1994 Southeastern Conference baseball tournament
- Teams: 6
- Format: Six-team double elimination tournament
- Finals site: Cliff Hagan Stadium; Lexington, Kentucky;
- Champions: Tennessee (2nd title)
- Winning coach: Rod Delmonico (2nd title)
- MVP: Todd Helton, Steve Soper (Tennessee)
- Attendance: 6,850

= 1994 Southeastern Conference baseball tournament =

The 1994 Southeastern Conference baseball tournament was again held as separate tournaments for the Eastern Division and the Western Division.
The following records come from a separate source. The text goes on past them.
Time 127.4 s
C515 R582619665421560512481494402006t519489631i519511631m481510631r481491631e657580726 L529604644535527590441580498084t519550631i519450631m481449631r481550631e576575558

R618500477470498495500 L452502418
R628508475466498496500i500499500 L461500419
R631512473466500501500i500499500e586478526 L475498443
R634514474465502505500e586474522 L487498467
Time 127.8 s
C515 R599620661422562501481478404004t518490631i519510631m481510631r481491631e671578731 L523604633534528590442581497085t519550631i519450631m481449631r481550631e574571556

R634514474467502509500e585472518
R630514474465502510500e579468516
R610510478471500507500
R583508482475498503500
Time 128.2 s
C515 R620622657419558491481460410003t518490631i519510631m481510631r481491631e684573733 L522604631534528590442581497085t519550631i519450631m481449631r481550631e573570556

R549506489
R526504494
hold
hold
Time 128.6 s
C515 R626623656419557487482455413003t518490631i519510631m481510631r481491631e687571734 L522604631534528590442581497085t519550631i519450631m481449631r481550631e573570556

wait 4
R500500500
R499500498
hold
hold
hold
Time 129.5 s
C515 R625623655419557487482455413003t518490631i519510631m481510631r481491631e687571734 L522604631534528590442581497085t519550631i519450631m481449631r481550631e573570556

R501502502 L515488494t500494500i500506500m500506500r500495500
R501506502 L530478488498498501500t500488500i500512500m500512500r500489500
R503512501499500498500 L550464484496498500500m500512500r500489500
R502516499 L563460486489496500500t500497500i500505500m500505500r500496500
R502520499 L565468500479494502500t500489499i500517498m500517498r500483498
The Eastern Division tournament was held at Cliff Hagan Stadium in Lexington, Kentucky. The Western Division tournament was held at Swayze Field in Oxford, MS. Both tournaments were held from May 18 through 21. won the Eastern Division tournament and LSU won the Western Division tournament.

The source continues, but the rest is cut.